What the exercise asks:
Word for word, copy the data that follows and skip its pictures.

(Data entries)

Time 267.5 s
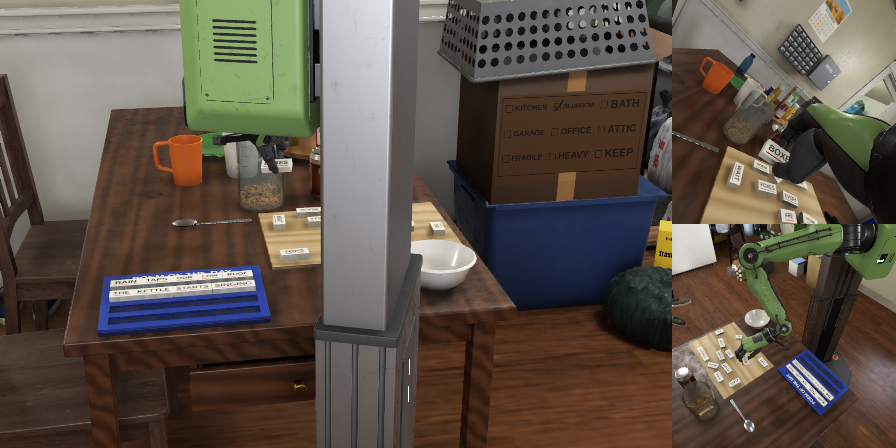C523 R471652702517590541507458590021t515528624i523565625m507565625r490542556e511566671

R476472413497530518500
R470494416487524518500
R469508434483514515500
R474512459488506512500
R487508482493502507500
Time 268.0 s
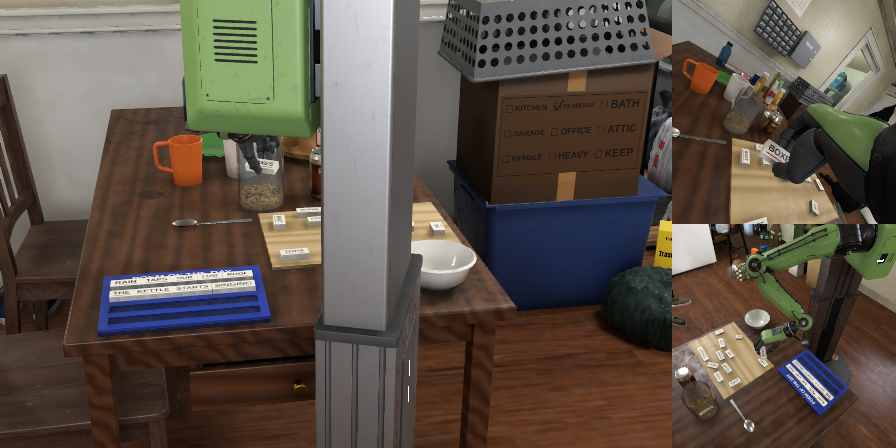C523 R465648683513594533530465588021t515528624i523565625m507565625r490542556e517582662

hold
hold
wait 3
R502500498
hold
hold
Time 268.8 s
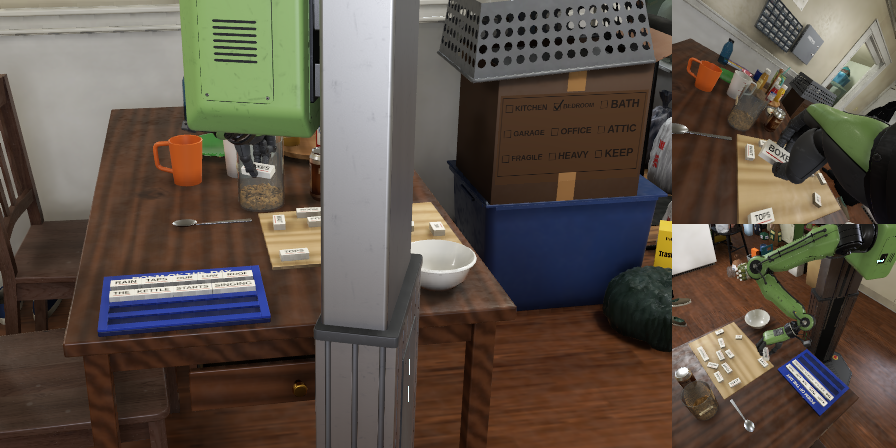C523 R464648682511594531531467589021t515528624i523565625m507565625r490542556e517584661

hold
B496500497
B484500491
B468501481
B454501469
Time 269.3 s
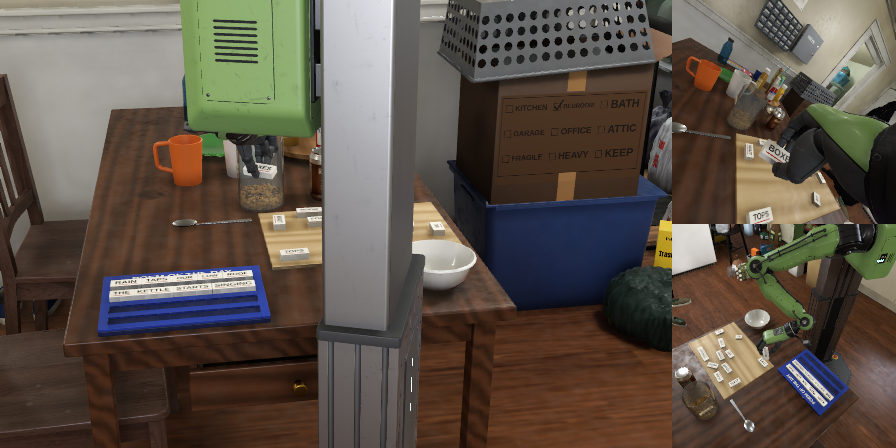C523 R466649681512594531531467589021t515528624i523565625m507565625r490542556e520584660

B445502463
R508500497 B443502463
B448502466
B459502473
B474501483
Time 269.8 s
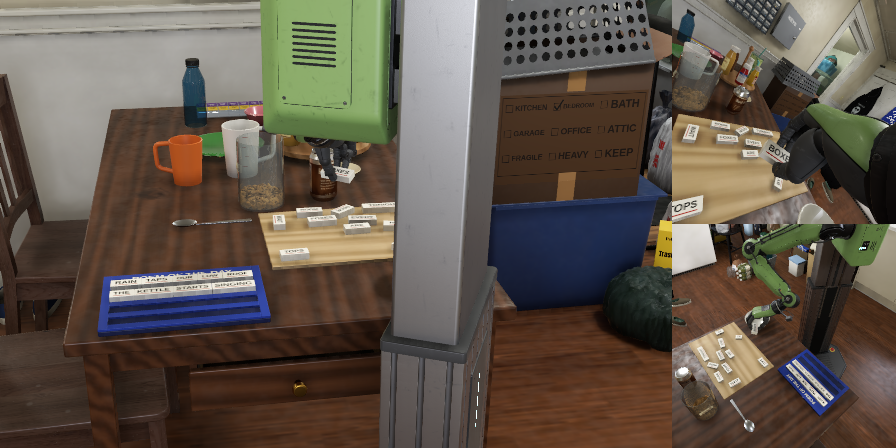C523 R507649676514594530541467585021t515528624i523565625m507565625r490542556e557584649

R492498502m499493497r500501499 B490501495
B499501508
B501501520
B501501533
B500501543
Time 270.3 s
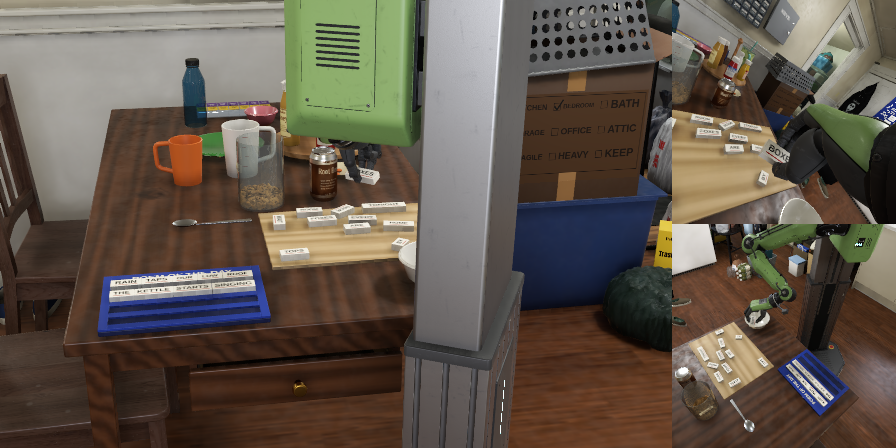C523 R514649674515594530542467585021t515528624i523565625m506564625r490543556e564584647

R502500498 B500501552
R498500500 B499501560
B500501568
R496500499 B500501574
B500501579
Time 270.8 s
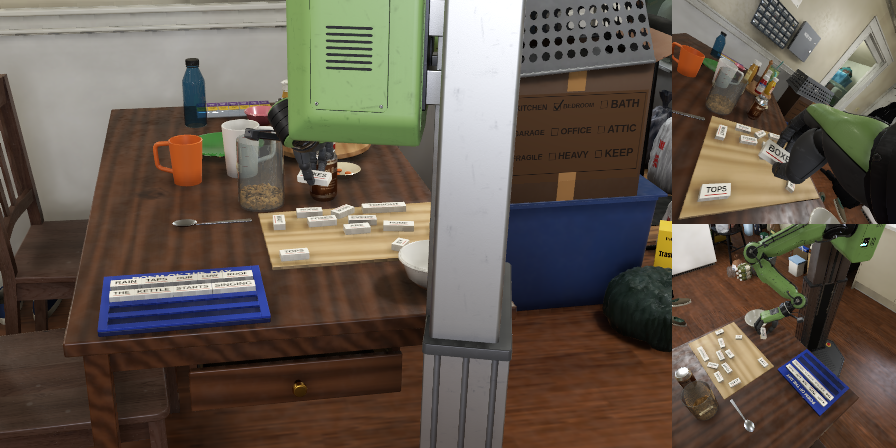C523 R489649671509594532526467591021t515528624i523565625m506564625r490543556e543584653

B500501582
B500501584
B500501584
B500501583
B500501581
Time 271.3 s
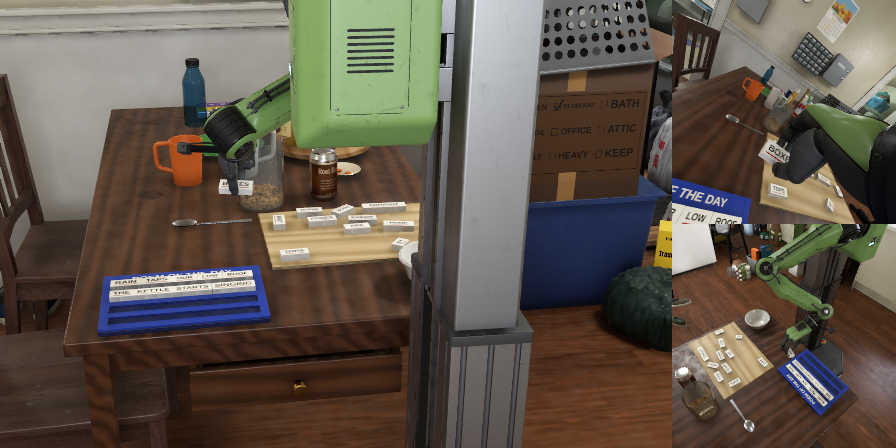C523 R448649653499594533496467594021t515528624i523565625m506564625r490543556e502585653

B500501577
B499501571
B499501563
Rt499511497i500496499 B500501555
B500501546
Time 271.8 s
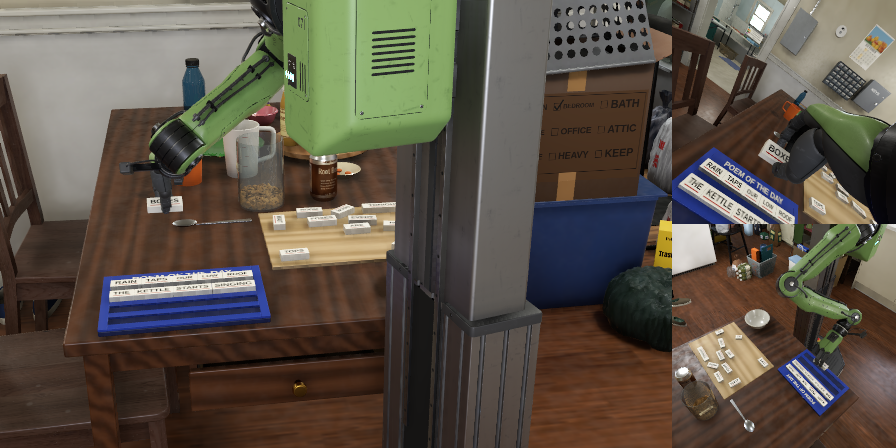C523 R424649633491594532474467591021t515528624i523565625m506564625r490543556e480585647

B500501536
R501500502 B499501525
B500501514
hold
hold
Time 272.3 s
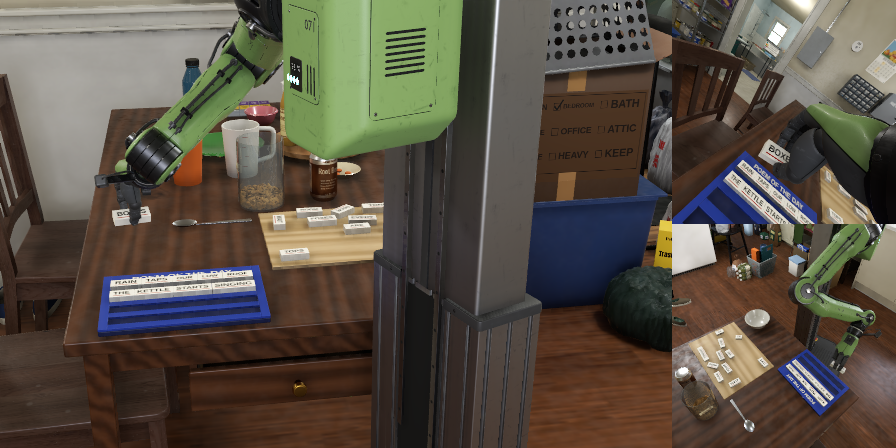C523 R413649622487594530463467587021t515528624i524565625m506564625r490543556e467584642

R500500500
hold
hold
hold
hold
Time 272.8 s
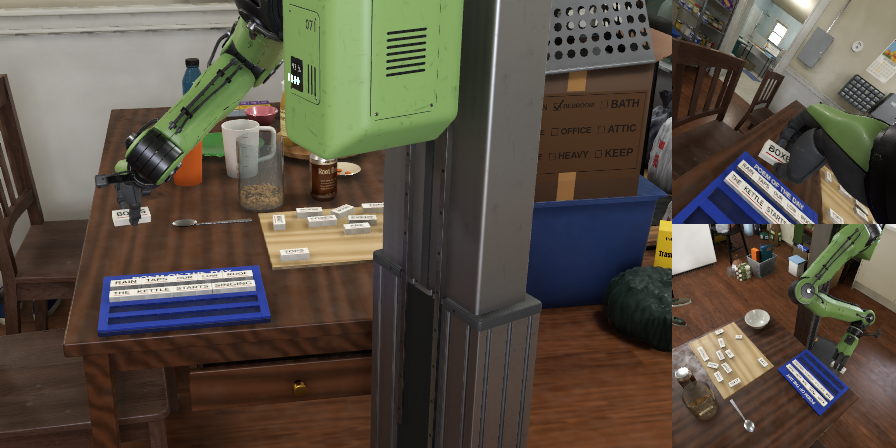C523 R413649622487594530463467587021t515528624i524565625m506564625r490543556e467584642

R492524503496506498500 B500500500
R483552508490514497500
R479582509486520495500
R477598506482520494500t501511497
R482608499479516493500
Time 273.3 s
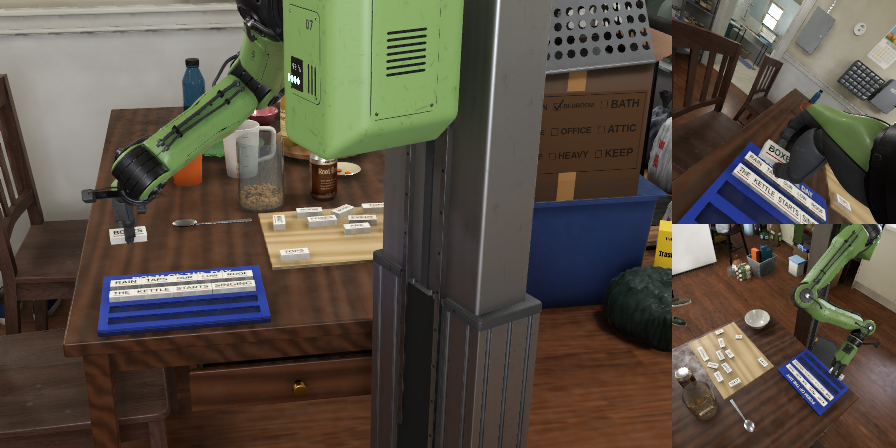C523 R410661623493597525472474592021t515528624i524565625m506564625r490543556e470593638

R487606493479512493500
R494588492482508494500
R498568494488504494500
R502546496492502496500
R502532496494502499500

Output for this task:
Time 267.5 s
C523 R471652702517590541507458590021t515528624i523565625m507565625r490542556e511566671

R476472413497530518500
R470494416487524518500
R469508434483514515500
R474512459488506512500
R487508482493502507500
Time 268.0 s
C523 R465648683513594533530465588021t515528624i523565625m507565625r490542556e517582662

hold
hold
wait 3
R502500498
hold
hold
Time 268.8 s
C523 R464648682511594531531467589021t515528624i523565625m507565625r490542556e517584661

hold
B496500497
B484500491
B468501481
B454501469
Time 269.3 s
C523 R466649681512594531531467589021t515528624i523565625m507565625r490542556e520584660

B445502463
R508500497 B443502463
B448502466
B459502473
B474501483
Time 269.8 s
C523 R507649676514594530541467585021t515528624i523565625m507565625r490542556e557584649

R492498502m499493497r500501499 B490501495
B499501508
B501501520
B501501533
B500501543
Time 270.3 s
C523 R514649674515594530542467585021t515528624i523565625m506564625r490543556e564584647

R502500498 B500501552
R498500500 B499501560
B500501568
R496500499 B500501574
B500501579
Time 270.8 s
C523 R489649671509594532526467591021t515528624i523565625m506564625r490543556e543584653

B500501582
B500501584
B500501584
B500501583
B500501581
Time 271.3 s
C523 R448649653499594533496467594021t515528624i523565625m506564625r490543556e502585653

B500501577
B499501571
B499501563
Rt499511497i500496499 B500501555
B500501546
Time 271.8 s
C523 R424649633491594532474467591021t515528624i523565625m506564625r490543556e480585647

B500501536
R501500502 B499501525
B500501514
hold
hold
Time 272.3 s
C523 R413649622487594530463467587021t515528624i524565625m506564625r490543556e467584642

R500500500
hold
hold
hold
hold
Time 272.8 s
C523 R413649622487594530463467587021t515528624i524565625m506564625r490543556e467584642

R492524503496506498500 B500500500
R483552508490514497500
R479582509486520495500
R477598506482520494500t501511497
R482608499479516493500
Time 273.3 s
C523 R410661623493597525472474592021t515528624i524565625m506564625r490543556e470593638

R487606493479512493500
R494588492482508494500
R498568494488504494500
R502546496492502496500
R502532496494502499500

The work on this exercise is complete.